En y réfléchissant bien, le parti politique est une idée très intéressante pour fédérer les “pirates”, il permettrait de se faire entendre sur le champ classique de la politique tout en donnant une représentation, une identité aux internautes qui se sentent concernés. L’identité permet justement de rassembler, de s’opposer et surtout d’exister (tout simplement) aux yeux de l’opinion publique parfois ignorante et indifférente.
Agir pour une cause commune pourrait créer une nouvelle force, et quelle force ! Ce qui nous amène justement au PP (Parti Pirate).
Les suédois l’ont très bien compris : Le Parti Pirate gagne de plus en plus de membres, jusqu’à dépasser d’autres partis plus anciens et plus ancrés politiquement. On voit vraiment une nouvelle communauté, dont une grande majorité est issue du web, prendre corps concrètement sur le terrain en manifestant, en proposant une alternative politique très avant-gardiste (les scandinaves ont vraiment une longueur d’avance sur nous). Créé dans l’hilarité totale il y a 3 ans, le PP ne suscite plus de mépris et s’impose désormais comme une force politique importante. Proposant de réformer les droits d’auteur ou encore de lutter pour la préservation de la vie privée, le PP voit sa cote de popularité grimper en flèche : Dans un récent sondage, 21% des Suédois indiquaient qu’ils envisageaient de voter pour le Parti Pirate lors de la prochaine élection Européenne. Parmi les hommes de 18 à 29 ans, ce chiffre monte à 55%, du jamais vu !

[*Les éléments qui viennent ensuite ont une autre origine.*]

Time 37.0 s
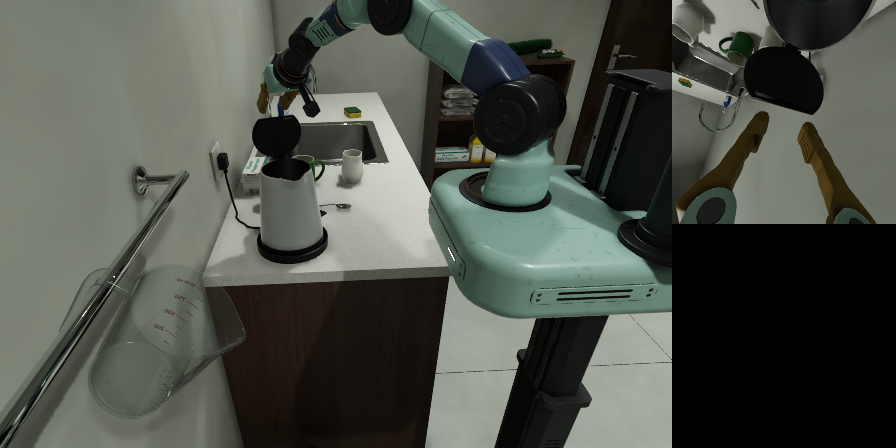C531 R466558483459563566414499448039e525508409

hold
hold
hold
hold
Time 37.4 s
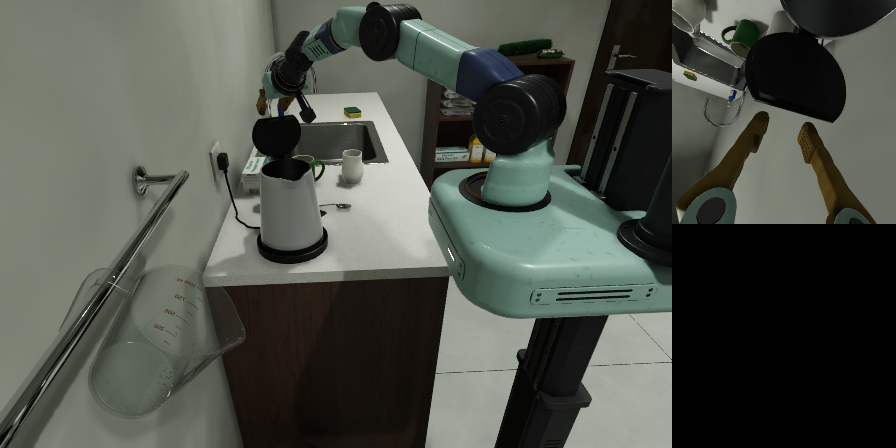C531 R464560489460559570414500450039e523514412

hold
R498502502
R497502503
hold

L’exemple suédois est particulier me direz vous, certes, mais il a eu un impact international non négligeable. L’organisation a déjà des branches à travers toute l’Europe : en Autriche, Pologne et Espagne, des Partis pirates sont déjà reconnus officiellement alors que des sections allemandes, françaises et britanniques s’organisent sans reconnaissance officielle. D’autres formations ont vu le jour en dehors du vieux continent comme en témoigne les PP d’Amérique du Nord et du Sud.
Voici une liste des Partis Pirates : Parti pirate international, Parti pirate suédois, Parti Pirate américain, Parti Pirate anglais, Parti Pirate allemand, Parti pirate autrichien, Parti pirate espagnol, Parti pirate italien, Parti pirate néerlandais, Parti pirate polonais.
Et le PPF (Parti pirate français) existe lui aussi, j’en parlerai plus tard ;).